I want to export type Foo with multiple metadata options:

public interface IFoo
{
    void Do ();
}

[ExportFoo ("Bar", "1.0")]
[ExportFoo ("Baz", "1.0")]
[ExportFoo ("Baz", "2.0")]
public class Foo : IFoo
{
    public void Do () {}
}

I have declared ExportFooAttribute this way:

public interface IFooMeta
{
    string Name { get; }
    string Version { get; }
}

[MetadataAttribute, AttributeUsage (AttributeTargets.Class, AllowMultiple = true)]
public class ExportFooAttribute : ExportAttribute, IFooMeta
{
    public string Name { get; private set; }
    public string Version { get; private set; }

    public ExportFooAttribute (string name, string version) : base(typeof(IFoo))
    {
        Name = name;
        Version = version;
    }
}

According to documentation, when AllowMultiple is set to true, metadata actually contains arrays of properties of the original metadata, so I import types this way:

public interface IFooMultiMeta
{
    string[] Name { get; }
    string[] Version { get; }
}

public class Program
{
    [ImportMany]
    public List<Lazy<IFoo, IFooMultiMeta>> Foos { get; set; }

    private static void Main ()
    {
        new Program().MainInternal();
    }

    private void MainInternal ()
    {
        new CompositionContainer(new AssemblyCatalog(Assembly.GetExecutingAssembly())).ComposeParts(this);
        foreach (Lazy<IFoo, IFooMultiMeta> lazyFoo in Foos)
            for (int i = 0; i < lazyFoo.Metadata.Name.Length; i++)
                Console.WriteLine("* {0} {1}", lazyFoo.Metadata.Name[i], lazyFoo.Metadata.Version[i]);
        Console.WriteLine(Equals(Foos[0].Metadata, Foos[1].Metadata));
        Console.ReadKey();
    }
}

I expected to get one instance of Foo with metadata which contains arrays of 3 values.

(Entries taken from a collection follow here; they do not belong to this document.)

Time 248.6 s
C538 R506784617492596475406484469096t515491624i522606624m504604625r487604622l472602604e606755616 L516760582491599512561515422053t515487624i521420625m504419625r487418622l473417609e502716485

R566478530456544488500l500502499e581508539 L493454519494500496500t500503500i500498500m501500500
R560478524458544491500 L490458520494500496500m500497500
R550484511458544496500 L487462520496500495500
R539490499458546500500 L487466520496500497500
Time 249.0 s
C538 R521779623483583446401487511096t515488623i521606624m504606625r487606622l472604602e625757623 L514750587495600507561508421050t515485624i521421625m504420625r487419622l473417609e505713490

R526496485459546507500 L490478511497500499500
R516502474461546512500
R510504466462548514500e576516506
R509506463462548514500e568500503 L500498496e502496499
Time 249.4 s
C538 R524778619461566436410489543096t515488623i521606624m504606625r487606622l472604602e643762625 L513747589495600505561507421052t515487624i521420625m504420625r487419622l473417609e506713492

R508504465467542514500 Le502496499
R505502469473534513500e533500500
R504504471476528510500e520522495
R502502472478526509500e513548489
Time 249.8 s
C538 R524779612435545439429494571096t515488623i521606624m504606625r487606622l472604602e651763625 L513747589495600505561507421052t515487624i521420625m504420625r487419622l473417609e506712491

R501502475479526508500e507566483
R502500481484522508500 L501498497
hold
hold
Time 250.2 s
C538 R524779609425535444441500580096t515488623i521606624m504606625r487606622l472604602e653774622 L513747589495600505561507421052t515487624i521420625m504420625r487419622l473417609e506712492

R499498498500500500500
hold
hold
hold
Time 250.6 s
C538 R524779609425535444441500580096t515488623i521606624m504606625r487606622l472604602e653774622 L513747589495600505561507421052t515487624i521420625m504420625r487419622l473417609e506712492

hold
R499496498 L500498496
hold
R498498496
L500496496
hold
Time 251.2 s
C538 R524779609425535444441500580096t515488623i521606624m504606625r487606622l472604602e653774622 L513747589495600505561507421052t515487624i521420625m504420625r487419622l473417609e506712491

However, I got this:

* Baz 2.0
* Baz 1.0
* Bar 1.0
* Baz 2.0
* Baz 1.0
* Bar 1.0
* Baz 2.0
* Baz 1.0
* Bar 1.0
False

What's worse, metadata instances are different, so I can't even properly filter out duplicates.

Question: How to properly export one class as satisfying multiple combinations of metadata properties?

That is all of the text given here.